Max Bernhardt hatte hierin Philip Salomon zuvorkommen wollen. Er hegte die Befürchtung, etwas von seiner Herrschaft über Dyhring zu verlieren, wenn dieser seinem Schwiegervater die Redakteurwürde zu verdanken hatte.

Und nun hatten Dyhring und Nanny Hochzeit gefeiert. Das war mit den allerwenigsten Umständen geschehen. Eines schönen Tages kam Nanny lachend aus der Stadt zurück, ihren neugebackenen Redakteur am Arm, knickste vor ihren Eltern und stellte sich als Frau Dyhring vor. Am Vormittag waren sie in einem verstaubten Bürgermeisterbüro getraut worden und hatten, wie sie zungenfertig berichtete, schreckliche Mühe gehabt, während der Feier ernst zu bleiben. Später waren sie in ein Restaurant gegangen und hatten mit ein paar Bekannten Dyhrings gespeist, die sie dort zufällig trafen.

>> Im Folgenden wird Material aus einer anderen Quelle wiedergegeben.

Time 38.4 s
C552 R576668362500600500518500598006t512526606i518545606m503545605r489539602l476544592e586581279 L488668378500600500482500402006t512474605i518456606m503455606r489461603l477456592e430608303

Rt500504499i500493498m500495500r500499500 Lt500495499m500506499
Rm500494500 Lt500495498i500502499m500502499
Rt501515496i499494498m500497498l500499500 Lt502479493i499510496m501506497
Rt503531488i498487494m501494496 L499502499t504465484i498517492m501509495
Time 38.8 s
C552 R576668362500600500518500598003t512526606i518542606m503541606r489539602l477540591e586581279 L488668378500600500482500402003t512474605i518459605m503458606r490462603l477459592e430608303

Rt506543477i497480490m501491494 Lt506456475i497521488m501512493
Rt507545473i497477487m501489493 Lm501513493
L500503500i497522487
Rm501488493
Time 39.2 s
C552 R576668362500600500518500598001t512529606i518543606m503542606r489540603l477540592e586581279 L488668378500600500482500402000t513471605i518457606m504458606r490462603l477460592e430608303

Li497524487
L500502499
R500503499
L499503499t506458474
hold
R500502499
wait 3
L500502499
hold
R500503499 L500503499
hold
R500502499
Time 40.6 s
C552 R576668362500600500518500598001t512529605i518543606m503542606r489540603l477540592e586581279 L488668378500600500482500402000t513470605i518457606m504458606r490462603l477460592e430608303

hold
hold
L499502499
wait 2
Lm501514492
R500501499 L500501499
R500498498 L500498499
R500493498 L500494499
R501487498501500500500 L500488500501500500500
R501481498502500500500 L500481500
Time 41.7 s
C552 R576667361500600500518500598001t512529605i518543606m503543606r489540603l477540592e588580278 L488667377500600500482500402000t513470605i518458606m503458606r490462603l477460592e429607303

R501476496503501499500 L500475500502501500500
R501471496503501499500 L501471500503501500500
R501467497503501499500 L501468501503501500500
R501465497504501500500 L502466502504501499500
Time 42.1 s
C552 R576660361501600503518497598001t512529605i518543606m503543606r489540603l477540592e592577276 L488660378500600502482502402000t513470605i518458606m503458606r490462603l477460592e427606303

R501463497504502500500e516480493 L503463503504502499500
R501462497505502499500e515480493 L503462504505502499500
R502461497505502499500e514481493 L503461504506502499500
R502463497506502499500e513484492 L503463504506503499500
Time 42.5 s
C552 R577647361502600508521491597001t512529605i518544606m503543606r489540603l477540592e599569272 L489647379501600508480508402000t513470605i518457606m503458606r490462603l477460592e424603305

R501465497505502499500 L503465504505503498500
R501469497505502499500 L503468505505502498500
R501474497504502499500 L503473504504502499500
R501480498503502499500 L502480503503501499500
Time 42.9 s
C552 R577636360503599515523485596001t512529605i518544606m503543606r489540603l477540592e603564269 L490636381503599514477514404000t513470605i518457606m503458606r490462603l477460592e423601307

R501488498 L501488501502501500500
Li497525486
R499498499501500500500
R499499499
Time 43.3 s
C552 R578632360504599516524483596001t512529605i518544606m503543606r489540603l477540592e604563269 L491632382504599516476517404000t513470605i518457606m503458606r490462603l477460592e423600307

Bei Tisch, der jetzt so feierlich gedeckt wurde, wie es sich in der Eile machen ließ, stieß Philip Salomon auf das Wohl seines Herzenskinds und dessen Gemahl mit einer unwillkürlichen Feierlichkeit an, die in seltsamem Gegensatz zu dem munteren Gleichgewicht der Neuvermählten stand. Die Mutter war ebenfalls sehr ergriffen. Wie sehr sich das alternde Ehepaar in den letzten Jahren unter dem Einfluß der Kinder auch bemüht hatte, mit der Zeit Schritt zu halten – bei einer Gelegenheit wie dieser siegte doch seine eigentliche Natur über die Erziehung. In Wahrheit sahen beide nicht sehr zuversichtlich in die Zukunft. Vor allem die eigenwilligen Handlungen ihrer Töchter bereiteten ihnen Kummer.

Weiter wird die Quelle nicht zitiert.